[Home]

Summary:ASTERISK-28470: Mutex deadlock in audio_audiohook_write_list
Reporter:Andre Heber (a_heber)Labels:
Date Opened:2019-07-03 07:43:26Date Closed:2019-07-08 13:15:09
Priority:MajorRegression?
Status:Closed/CompleteComponents:Channels/chan_sip/General
Versions:16.3.0 Frequency of
Occurrence
One Time
Related
Issues:
Environment:CentOS 6.10Attachments:( 0) info_threads.png
( 1) mutex_1.png
( 2) mutex_2.png
( 3) stack_trace_1.png
( 4) stack_trace_2.png
Description:In main/audiohook.c in the function "audio_audiohook_write_list" is the following code:
{code:java}
   ast_audiohook_lock(audiohook);
if (audiohook->status != AST_AUDIOHOOK_STATUS_RUNNING) {
AST_LIST_REMOVE_CURRENT(list);
removed = 1;
ast_audiohook_update_status(audiohook, AST_AUDIOHOOK_STATUS_DONE);
ast_audiohook_unlock(audiohook);
{code}

But "ast_audiohook_update_status" also locks "audiohook" "if (audiohook->status != AST_AUDIOHOOK_STATUS_RUNNING)", which results in a frozen thread.

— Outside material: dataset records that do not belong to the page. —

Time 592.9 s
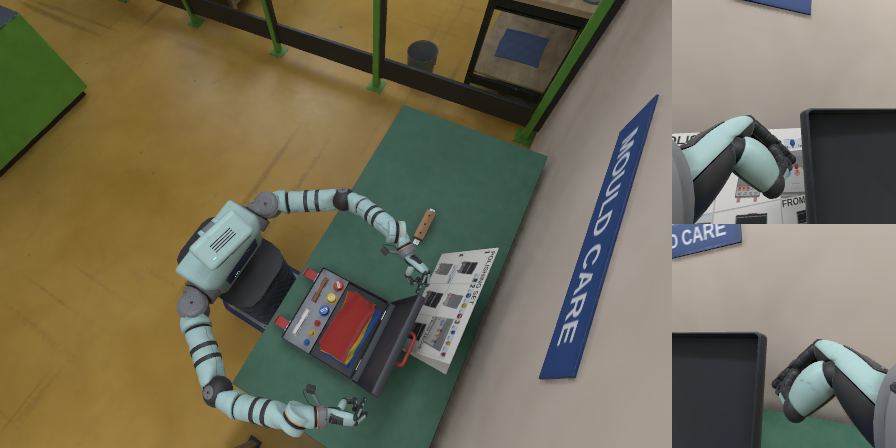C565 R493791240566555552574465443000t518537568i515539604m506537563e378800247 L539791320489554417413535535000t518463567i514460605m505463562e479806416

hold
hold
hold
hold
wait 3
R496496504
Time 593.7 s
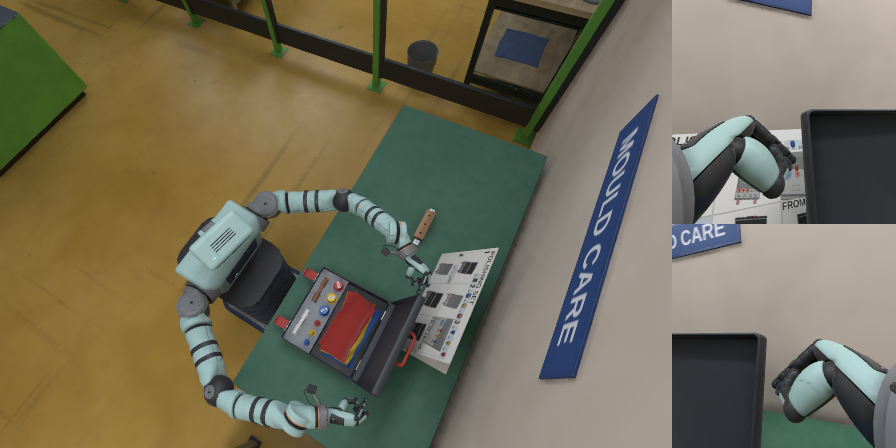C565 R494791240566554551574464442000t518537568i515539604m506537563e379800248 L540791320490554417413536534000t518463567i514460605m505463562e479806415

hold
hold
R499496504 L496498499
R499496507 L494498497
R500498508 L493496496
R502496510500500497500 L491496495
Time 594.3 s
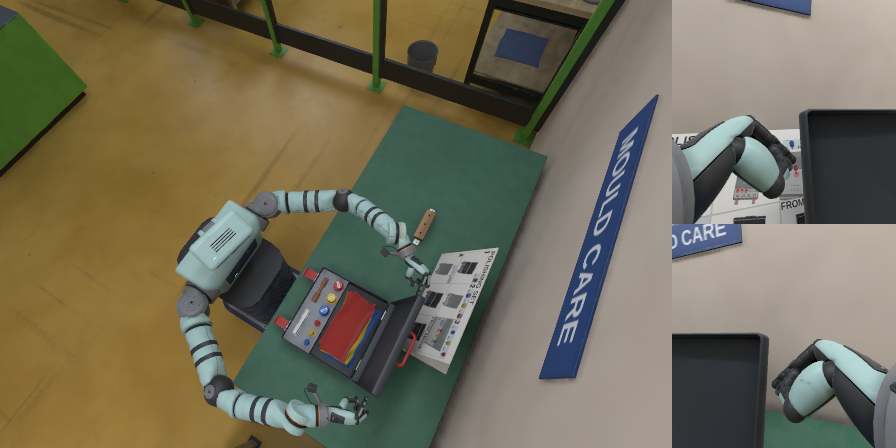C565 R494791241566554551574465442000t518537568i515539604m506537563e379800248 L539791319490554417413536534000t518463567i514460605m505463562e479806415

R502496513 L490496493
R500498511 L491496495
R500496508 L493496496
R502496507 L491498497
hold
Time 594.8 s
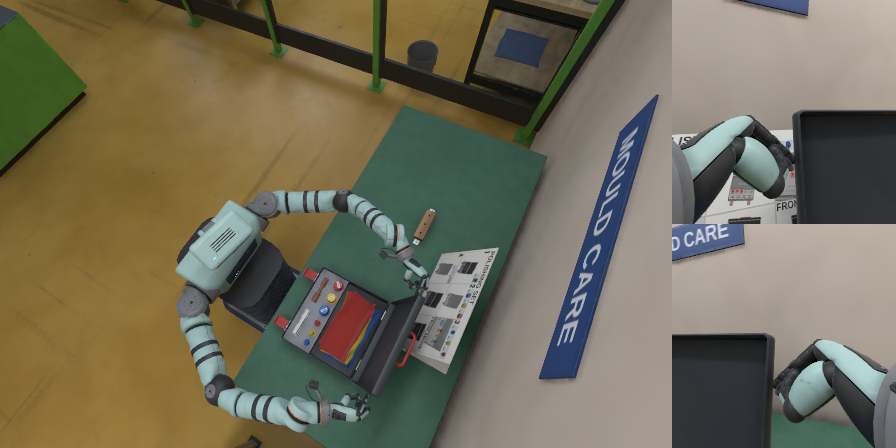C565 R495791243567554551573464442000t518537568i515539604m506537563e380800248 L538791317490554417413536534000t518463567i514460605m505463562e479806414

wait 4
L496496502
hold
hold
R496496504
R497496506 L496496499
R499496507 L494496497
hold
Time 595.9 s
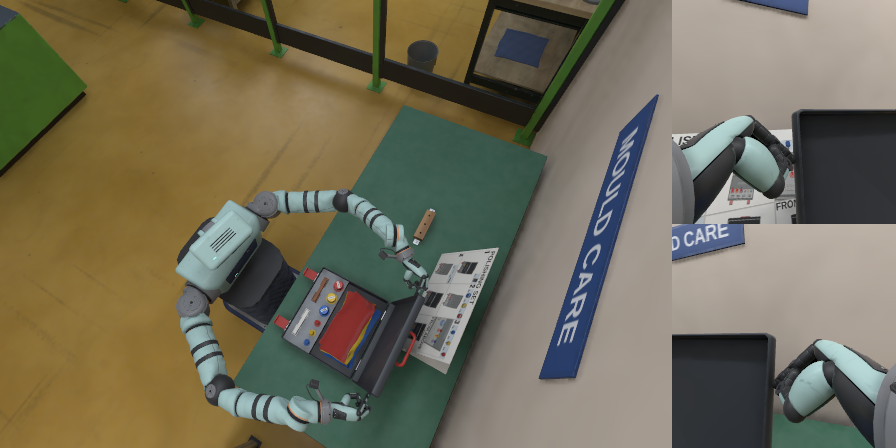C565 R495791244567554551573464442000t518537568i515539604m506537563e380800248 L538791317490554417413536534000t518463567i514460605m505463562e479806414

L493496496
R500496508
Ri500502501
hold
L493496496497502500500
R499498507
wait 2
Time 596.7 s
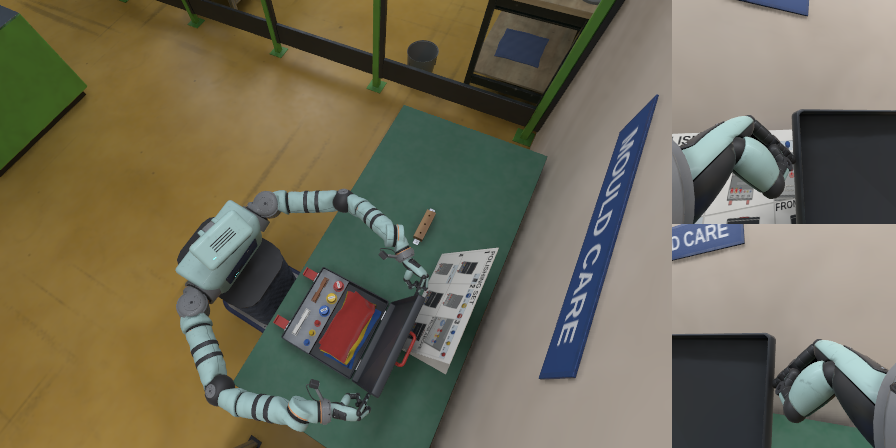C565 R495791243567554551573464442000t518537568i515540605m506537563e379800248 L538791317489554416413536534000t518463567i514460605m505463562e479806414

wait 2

This happens 3x in "audio_audiohook_write_list" and 1x in "dtmf_audiohook_write_list".
Comments:By: Asterisk Team (asteriskteam) 2019-07-03 07:43:27.650-0500

Thanks for creating a report! The issue has entered the triage process. That means the issue will wait in this status until a Bug Marshal has an opportunity to review the issue. Once the issue has been reviewed you will receive comments regarding the next steps towards resolution.

A good first step is for you to review the [Asterisk Issue Guidelines|https://wiki.asterisk.org/wiki/display/AST/Asterisk+Issue+Guidelines] if you haven't already. The guidelines detail what is expected from an Asterisk issue report.

Then, if you are submitting a patch, please review the [Patch Contribution Process|https://wiki.asterisk.org/wiki/display/AST/Patch+Contribution+Process].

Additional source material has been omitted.